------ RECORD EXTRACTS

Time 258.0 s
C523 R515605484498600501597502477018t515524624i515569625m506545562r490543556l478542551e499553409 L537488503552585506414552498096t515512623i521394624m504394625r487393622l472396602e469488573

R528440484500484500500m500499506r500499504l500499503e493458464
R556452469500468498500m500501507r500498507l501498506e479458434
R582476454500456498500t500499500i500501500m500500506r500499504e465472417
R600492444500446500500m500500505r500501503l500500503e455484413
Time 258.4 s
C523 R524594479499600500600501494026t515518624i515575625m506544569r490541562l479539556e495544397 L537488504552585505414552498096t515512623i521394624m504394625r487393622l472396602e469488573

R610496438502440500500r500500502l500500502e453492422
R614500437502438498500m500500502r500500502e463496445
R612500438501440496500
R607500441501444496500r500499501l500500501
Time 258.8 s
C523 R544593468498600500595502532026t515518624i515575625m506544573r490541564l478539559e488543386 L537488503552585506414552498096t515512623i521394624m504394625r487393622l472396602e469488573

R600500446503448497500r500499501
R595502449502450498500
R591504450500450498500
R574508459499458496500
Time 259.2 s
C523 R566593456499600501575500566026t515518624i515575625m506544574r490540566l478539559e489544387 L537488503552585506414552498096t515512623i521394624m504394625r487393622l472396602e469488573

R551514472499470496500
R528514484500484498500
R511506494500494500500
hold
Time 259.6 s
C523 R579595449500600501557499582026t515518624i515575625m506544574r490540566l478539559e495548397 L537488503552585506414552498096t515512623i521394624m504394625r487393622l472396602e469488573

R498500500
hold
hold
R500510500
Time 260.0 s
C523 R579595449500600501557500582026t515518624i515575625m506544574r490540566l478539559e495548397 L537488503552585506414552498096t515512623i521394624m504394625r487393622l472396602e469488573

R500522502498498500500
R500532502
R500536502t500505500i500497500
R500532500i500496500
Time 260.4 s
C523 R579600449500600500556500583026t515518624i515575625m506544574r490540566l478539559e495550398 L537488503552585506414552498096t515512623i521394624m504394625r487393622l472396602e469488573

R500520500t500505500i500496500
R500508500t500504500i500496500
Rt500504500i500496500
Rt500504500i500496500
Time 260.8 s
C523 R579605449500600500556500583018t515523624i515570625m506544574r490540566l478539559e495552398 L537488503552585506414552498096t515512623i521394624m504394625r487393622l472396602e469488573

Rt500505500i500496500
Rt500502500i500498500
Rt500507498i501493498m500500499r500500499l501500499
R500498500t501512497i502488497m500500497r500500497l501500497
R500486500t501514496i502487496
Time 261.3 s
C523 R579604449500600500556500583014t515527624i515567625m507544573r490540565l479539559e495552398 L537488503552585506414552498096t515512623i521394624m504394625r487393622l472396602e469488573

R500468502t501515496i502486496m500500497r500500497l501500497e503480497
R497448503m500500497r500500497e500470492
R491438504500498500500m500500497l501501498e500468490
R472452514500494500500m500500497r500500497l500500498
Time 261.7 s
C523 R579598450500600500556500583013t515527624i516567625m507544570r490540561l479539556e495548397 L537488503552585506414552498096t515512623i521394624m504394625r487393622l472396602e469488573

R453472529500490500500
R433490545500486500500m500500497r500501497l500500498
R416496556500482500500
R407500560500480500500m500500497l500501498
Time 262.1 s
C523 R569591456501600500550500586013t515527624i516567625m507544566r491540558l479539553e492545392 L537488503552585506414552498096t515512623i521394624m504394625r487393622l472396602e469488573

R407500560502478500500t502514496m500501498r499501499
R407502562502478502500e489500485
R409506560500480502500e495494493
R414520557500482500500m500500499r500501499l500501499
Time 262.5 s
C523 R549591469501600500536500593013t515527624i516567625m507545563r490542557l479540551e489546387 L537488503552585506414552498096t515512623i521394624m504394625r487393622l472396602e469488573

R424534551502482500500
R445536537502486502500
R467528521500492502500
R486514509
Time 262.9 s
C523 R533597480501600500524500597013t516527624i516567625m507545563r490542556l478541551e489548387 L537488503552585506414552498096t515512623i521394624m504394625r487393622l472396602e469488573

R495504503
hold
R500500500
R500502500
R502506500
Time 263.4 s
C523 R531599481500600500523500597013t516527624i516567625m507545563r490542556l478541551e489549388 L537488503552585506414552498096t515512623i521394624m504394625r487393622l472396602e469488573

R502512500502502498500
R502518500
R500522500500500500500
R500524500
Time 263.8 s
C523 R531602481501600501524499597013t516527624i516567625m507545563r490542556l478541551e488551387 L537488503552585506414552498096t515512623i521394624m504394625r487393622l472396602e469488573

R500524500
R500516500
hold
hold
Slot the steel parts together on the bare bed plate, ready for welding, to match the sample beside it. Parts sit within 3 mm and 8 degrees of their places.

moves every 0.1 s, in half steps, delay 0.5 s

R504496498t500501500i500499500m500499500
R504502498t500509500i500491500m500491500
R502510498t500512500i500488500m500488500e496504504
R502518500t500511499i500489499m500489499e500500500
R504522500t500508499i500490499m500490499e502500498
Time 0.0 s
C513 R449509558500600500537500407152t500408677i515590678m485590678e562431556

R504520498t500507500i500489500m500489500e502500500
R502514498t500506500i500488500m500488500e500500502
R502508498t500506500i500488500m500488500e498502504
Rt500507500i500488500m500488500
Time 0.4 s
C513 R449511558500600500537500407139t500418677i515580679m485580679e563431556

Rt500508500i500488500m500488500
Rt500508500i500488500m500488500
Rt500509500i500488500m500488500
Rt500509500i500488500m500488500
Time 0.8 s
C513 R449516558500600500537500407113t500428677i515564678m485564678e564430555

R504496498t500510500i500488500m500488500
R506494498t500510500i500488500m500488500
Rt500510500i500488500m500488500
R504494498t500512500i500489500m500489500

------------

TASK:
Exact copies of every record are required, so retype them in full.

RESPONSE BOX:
Time 258.0 s
C523 R515605484498600501597502477018t515524624i515569625m506545562r490543556l478542551e499553409 L537488503552585506414552498096t515512623i521394624m504394625r487393622l472396602e469488573

R528440484500484500500m500499506r500499504l500499503e493458464
R556452469500468498500m500501507r500498507l501498506e479458434
R582476454500456498500t500499500i500501500m500500506r500499504e465472417
R600492444500446500500m500500505r500501503l500500503e455484413
Time 258.4 s
C523 R524594479499600500600501494026t515518624i515575625m506544569r490541562l479539556e495544397 L537488504552585505414552498096t515512623i521394624m504394625r487393622l472396602e469488573

R610496438502440500500r500500502l500500502e453492422
R614500437502438498500m500500502r500500502e463496445
R612500438501440496500
R607500441501444496500r500499501l500500501
Time 258.8 s
C523 R544593468498600500595502532026t515518624i515575625m506544573r490541564l478539559e488543386 L537488503552585506414552498096t515512623i521394624m504394625r487393622l472396602e469488573

R600500446503448497500r500499501
R595502449502450498500
R591504450500450498500
R574508459499458496500
Time 259.2 s
C523 R566593456499600501575500566026t515518624i515575625m506544574r490540566l478539559e489544387 L537488503552585506414552498096t515512623i521394624m504394625r487393622l472396602e469488573

R551514472499470496500
R528514484500484498500
R511506494500494500500
hold
Time 259.6 s
C523 R579595449500600501557499582026t515518624i515575625m506544574r490540566l478539559e495548397 L537488503552585506414552498096t515512623i521394624m504394625r487393622l472396602e469488573

R498500500
hold
hold
R500510500
Time 260.0 s
C523 R579595449500600501557500582026t515518624i515575625m506544574r490540566l478539559e495548397 L537488503552585506414552498096t515512623i521394624m504394625r487393622l472396602e469488573

R500522502498498500500
R500532502
R500536502t500505500i500497500
R500532500i500496500
Time 260.4 s
C523 R579600449500600500556500583026t515518624i515575625m506544574r490540566l478539559e495550398 L537488503552585506414552498096t515512623i521394624m504394625r487393622l472396602e469488573

R500520500t500505500i500496500
R500508500t500504500i500496500
Rt500504500i500496500
Rt500504500i500496500
Time 260.8 s
C523 R579605449500600500556500583018t515523624i515570625m506544574r490540566l478539559e495552398 L537488503552585506414552498096t515512623i521394624m504394625r487393622l472396602e469488573

Rt500505500i500496500
Rt500502500i500498500
Rt500507498i501493498m500500499r500500499l501500499
R500498500t501512497i502488497m500500497r500500497l501500497
R500486500t501514496i502487496
Time 261.3 s
C523 R579604449500600500556500583014t515527624i515567625m507544573r490540565l479539559e495552398 L537488503552585506414552498096t515512623i521394624m504394625r487393622l472396602e469488573

R500468502t501515496i502486496m500500497r500500497l501500497e503480497
R497448503m500500497r500500497e500470492
R491438504500498500500m500500497l501501498e500468490
R472452514500494500500m500500497r500500497l500500498
Time 261.7 s
C523 R579598450500600500556500583013t515527624i516567625m507544570r490540561l479539556e495548397 L537488503552585506414552498096t515512623i521394624m504394625r487393622l472396602e469488573

R453472529500490500500
R433490545500486500500m500500497r500501497l500500498
R416496556500482500500
R407500560500480500500m500500497l500501498
Time 262.1 s
C523 R569591456501600500550500586013t515527624i516567625m507544566r491540558l479539553e492545392 L537488503552585506414552498096t515512623i521394624m504394625r487393622l472396602e469488573

R407500560502478500500t502514496m500501498r499501499
R407502562502478502500e489500485
R409506560500480502500e495494493
R414520557500482500500m500500499r500501499l500501499
Time 262.5 s
C523 R549591469501600500536500593013t515527624i516567625m507545563r490542557l479540551e489546387 L537488503552585506414552498096t515512623i521394624m504394625r487393622l472396602e469488573

R424534551502482500500
R445536537502486502500
R467528521500492502500
R486514509
Time 262.9 s
C523 R533597480501600500524500597013t516527624i516567625m507545563r490542556l478541551e489548387 L537488503552585506414552498096t515512623i521394624m504394625r487393622l472396602e469488573

R495504503
hold
R500500500
R500502500
R502506500
Time 263.4 s
C523 R531599481500600500523500597013t516527624i516567625m507545563r490542556l478541551e489549388 L537488503552585506414552498096t515512623i521394624m504394625r487393622l472396602e469488573

R502512500502502498500
R502518500
R500522500500500500500
R500524500
Time 263.8 s
C523 R531602481501600501524499597013t516527624i516567625m507545563r490542556l478541551e488551387 L537488503552585506414552498096t515512623i521394624m504394625r487393622l472396602e469488573

R500524500
R500516500
hold
hold
Slot the steel parts together on the bare bed plate, ready for welding, to match the sample beside it. Parts sit within 3 mm and 8 degrees of their places.

moves every 0.1 s, in half steps, delay 0.5 s

R504496498t500501500i500499500m500499500
R504502498t500509500i500491500m500491500
R502510498t500512500i500488500m500488500e496504504
R502518500t500511499i500489499m500489499e500500500
R504522500t500508499i500490499m500490499e502500498
Time 0.0 s
C513 R449509558500600500537500407152t500408677i515590678m485590678e562431556

R504520498t500507500i500489500m500489500e502500500
R502514498t500506500i500488500m500488500e500500502
R502508498t500506500i500488500m500488500e498502504
Rt500507500i500488500m500488500
Time 0.4 s
C513 R449511558500600500537500407139t500418677i515580679m485580679e563431556

Rt500508500i500488500m500488500
Rt500508500i500488500m500488500
Rt500509500i500488500m500488500
Rt500509500i500488500m500488500
Time 0.8 s
C513 R449516558500600500537500407113t500428677i515564678m485564678e564430555

R504496498t500510500i500488500m500488500
R506494498t500510500i500488500m500488500
Rt500510500i500488500m500488500
R504494498t500512500i500489500m500489500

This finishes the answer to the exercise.